The fifth of twelve volumes in Powell’s roman-fleuve entitled A Dance to the Music of Time, this novel continues the first-person point-of-view narration of Nicholas Jenkins, a writer, as he experiences the arts scene in London during 1936–37, meeting musicians, painters, and writers while the threat of war intensifies.
In the overall structure of the series, Casanova’s Chinese Restaurant is positioned in the middle of the second of four “movements,” during a period when Nick is working as a screenwriter and becoming better acquainted with his in-laws, the large, eccentric, and aristocratic Tolland family. It immediately follows At Lady Molly’s and precedes The Kindly Ones.

Anthony Powell © National Portrait Gallery, London
In the opening sentences, Nick is observing the bombed ruins of the Mortimer, a pub where he had enjoyed many evenings with Hugh Moreland, a rising young composer. Nick seems to be writing from a period after the Blitz of World War II, but he is thinking back to 1928 or 1929, and the action of much of the novel occurs in 1933 and 1934. As he looks at the ruins, a voice swells up singing a song that he had heard the night he met Moreland there. The song provides a bridge into the flashback and acts as a catalyst unleashing a flood of memories.
After establishing a somewhat nostalgic, even elegiac tone, the story moves to the period of At Lady Molly’s and immediately afterward.
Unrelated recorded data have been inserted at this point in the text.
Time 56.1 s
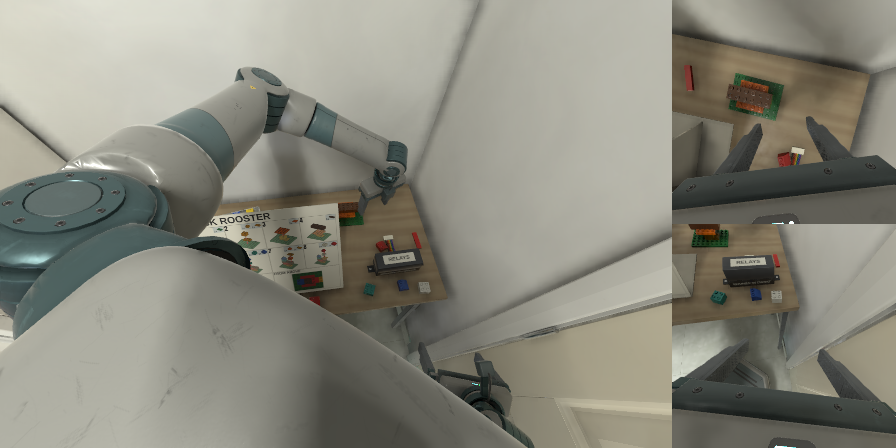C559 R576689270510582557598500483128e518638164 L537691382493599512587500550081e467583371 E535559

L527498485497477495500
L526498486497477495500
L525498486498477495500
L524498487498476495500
Nick is married to Isobel Tolland, sister of Lord Warminster (also known as Erridge), and they socialize with Hugh and Matilda Moreland.
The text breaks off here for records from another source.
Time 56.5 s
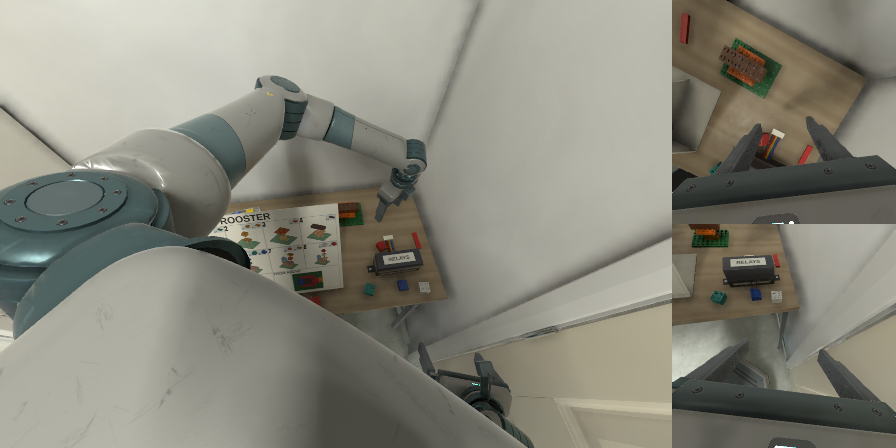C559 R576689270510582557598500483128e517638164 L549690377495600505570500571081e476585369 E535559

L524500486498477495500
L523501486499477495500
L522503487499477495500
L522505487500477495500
In these early days of married life, the Jenkinses and the Morelands frequently dine at Casanova’s Chinese Restaurant, sometimes joined by the Maclinticks. Although Nick and Isobel are happy in their marriage, the Maclinticks have a destructive relationship that not infrequently erupts into violent shouting matches.
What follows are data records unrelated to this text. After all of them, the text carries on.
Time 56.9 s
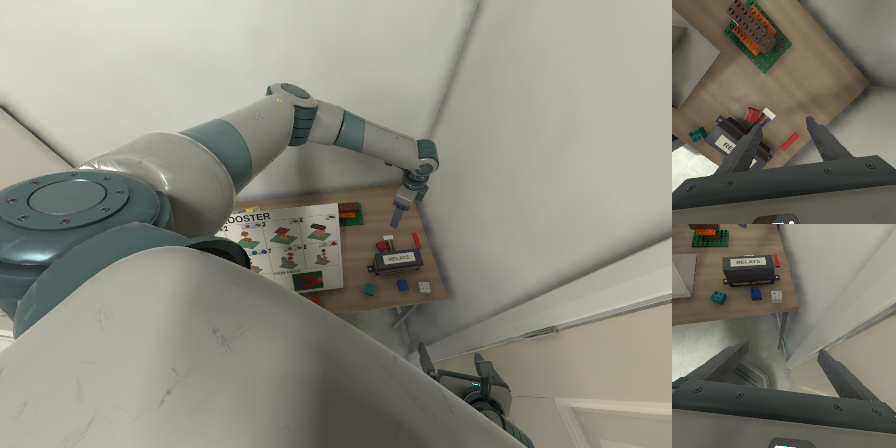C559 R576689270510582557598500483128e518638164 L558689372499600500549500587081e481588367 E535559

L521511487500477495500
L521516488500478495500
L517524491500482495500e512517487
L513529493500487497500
Moreland is still establishing his musical reputation; in a key section of the novel, Matilda has persuaded Amy Foxe, the mother of Charles Stringham, to sponsor a reception after the premiere performance of an important composition of Moreland’s. Although Stringham had been one of Nick’s closest friends while they were at school, his marriage had ended in divorce and he had sunk into alcoholism. Unexpectedly, he arrives at Moreland’s reception and shows how low he has fallen in his family’s estimation.
At the party, Moreland’s attentions to Priscilla Tolland arouse Nick’s suspicion that they are having an affair; the Maclinticks quarrel violently. Soon afterward, Nick and Moreland pay Maclintick a call when they learn that his wife, Audrey, has abandoned him for a musician. He lives in near squalor, indifferent to material comforts in his focus on music and music criticism. With Audrey’s departure, even the small graces that had formerly been maintained have disappeared.
Maclintick is unwilling to admit his loss, trying to gloss over Audrey’s absence, but not long after this visit he commits suicide. The shock of this death jolts Moreland out of his pursuit of Priscilla Tolland, and shortly thereafter her engagement to Nick’s fellow screenwriter Chips Lovell is announced. Love and death become strangely intertwined as these relationships develop.
The theme of young marriage and the risks that attend it dominates this novel. Nick does not place his own marriage on display; in fact, readers only learn indirectly that Isobel has a miscarriage, and her husband only rarely relates bits of their conversations. But through Nick’s observation of his family, friends, and acquaintances, readers can see both the humor and the danger that marriage brings. And since desire is not a faucet turned off or contained by marriage, but a permanent subtext for most of human existence, personal relationships are always at risk of becoming more complicated or of flying apart completely.
Bibliography
Joyau, Isabelle. Understanding Powell’s A Dance to the Music of Time. New York: St. Martin’s Press, 1994.
Selig, Robert L. Time and Anthony Powell. Cranbury, N.J.: Associated University Presses, 1991.
Spurling, Hillary. Invitation to the Dance: A Guide to Anthony Powell’s A Dance to the Music of Time. Boston: Little, Brown, 1977.